Wenn wir also zu Gott beten, ihn um Hilfe bitten, müssen wir uns in kleine Kinder verwandeln, müssen wir erkennen, was wir tun können und was nicht. Auch wenn wir versuchen, unseren Lieben - Verwandten, Bekannten oder auch unseren eigenen Kindern - zu helfen, müssen wir uns zunächst darüber klar werden, ob wir es im Verhältnis zum nächsten Menschen, d.h. zu uns selbst, tun könnten. Wenn ich für mich selbst nicht das tun kann, was ich für meinen Nächsten verlange oder zu tun versuche, ist es kaum möglich. Das ist auch versteckter Stolz, Arroganz und eine Art von böser Gesinnung.

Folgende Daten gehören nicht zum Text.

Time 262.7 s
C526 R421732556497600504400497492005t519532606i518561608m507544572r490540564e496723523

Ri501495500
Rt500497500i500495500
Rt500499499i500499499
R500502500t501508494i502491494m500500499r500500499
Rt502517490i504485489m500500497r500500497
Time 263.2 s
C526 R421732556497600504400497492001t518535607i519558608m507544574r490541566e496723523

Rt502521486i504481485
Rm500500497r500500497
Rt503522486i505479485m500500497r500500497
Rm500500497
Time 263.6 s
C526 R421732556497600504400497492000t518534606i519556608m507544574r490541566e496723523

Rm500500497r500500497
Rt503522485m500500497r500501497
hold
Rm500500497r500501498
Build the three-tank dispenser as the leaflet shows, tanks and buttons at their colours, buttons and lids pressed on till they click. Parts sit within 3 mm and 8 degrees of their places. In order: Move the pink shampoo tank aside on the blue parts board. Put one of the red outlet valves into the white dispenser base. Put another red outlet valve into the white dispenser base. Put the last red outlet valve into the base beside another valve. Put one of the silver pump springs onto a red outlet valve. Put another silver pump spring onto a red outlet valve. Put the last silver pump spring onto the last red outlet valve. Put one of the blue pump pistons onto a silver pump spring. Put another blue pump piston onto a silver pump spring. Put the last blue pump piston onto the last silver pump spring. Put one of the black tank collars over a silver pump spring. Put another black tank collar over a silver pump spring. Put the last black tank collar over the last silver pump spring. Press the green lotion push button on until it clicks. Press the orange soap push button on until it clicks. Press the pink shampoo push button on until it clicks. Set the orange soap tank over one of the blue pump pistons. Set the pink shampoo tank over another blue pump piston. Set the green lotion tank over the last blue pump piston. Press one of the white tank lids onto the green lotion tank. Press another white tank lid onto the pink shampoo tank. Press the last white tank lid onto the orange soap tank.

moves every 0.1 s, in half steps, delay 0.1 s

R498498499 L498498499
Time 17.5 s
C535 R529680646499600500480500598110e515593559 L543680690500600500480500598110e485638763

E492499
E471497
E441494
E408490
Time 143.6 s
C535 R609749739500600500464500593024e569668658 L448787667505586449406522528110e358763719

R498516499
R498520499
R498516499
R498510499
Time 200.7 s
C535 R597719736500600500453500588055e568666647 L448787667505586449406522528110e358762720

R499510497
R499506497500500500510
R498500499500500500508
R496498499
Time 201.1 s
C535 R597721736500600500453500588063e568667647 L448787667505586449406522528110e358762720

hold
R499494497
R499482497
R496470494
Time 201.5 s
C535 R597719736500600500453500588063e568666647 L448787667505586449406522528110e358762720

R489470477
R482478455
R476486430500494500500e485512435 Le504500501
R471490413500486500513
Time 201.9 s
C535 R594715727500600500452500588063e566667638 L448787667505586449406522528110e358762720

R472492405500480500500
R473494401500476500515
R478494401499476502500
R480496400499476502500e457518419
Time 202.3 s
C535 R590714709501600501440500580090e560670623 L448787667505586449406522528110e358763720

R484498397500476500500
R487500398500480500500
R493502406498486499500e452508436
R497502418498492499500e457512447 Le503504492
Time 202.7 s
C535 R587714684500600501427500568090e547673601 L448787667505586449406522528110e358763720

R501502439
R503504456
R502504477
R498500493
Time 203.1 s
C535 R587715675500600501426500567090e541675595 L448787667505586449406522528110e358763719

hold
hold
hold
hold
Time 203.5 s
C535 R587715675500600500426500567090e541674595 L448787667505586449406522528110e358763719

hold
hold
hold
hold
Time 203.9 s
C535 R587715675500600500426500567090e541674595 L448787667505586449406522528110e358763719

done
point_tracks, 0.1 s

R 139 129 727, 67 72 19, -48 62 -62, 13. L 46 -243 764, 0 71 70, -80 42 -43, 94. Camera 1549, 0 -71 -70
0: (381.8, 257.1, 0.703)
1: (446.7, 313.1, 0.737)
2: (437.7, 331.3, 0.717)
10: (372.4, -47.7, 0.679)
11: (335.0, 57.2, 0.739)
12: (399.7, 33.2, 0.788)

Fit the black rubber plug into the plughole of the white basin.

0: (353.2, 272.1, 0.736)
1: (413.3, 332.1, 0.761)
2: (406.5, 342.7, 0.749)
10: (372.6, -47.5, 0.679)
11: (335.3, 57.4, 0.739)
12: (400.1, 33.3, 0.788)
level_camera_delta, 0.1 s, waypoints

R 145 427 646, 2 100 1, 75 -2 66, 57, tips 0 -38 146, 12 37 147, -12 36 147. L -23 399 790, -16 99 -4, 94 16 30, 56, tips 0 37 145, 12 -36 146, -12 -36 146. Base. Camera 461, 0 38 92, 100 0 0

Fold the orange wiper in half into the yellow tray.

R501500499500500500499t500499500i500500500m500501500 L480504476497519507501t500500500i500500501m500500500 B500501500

Wir müssen erkennen, dass der Herr jeden unserer Schritte, jeden Gedanken und jede Bewegung unseres Herzens voraussieht. Er sucht uns in jeder Kurve unseres irdischen Lebens, wie ein erfahrener Jäger, um uns für das Himmelreich zu fangen, um die Gnade des Heiligen Geistes zu empfangen und die Freude des Himmelreiches hier und jetzt zu kosten. Er möchte, dass sein göttliches Bild in unserem Herzen erscheint, damit diese wunderbare himmlische Hieroglyphe ein für alle Mal in unser noch irdisches Leben eingeprägt wird. Und dann werden unsere Blindheit, unsere Taubheit und Stummheit, unsere taubstummen und blinden Dämonen von uns weichen. Wir werden in der Lage sein, die Landschaft unserer eigenen Seele und unseres eigenen Lebens und alles, was uns umgibt, nüchtern, klar und angemessen zu sehen und zu erkennen, wer wir sind, warum und wozu wir in diese Welt gerufen wurden. Wir werden fähig sein, zu Gott zu schreien und ihm zu danken für jede Gunst, für jede Barmherzigkeit, für jede Liebe, die der Herr uns zuwendet, zu jeder Zeit, zu jeder Stunde, für jeden Menschen, der in diese Welt kommt.
Herzlichen Glückwunsch an die Kommunikanten zum Empfang des Heiligen Sakraments!
Gepriesen seist du, Gott! Gepriesen seist du, Gott! Gepriesen seist du, Gott!
Archimandrit Nestor Predigt 2018.07.15_Die Heilung der beiden Blinden.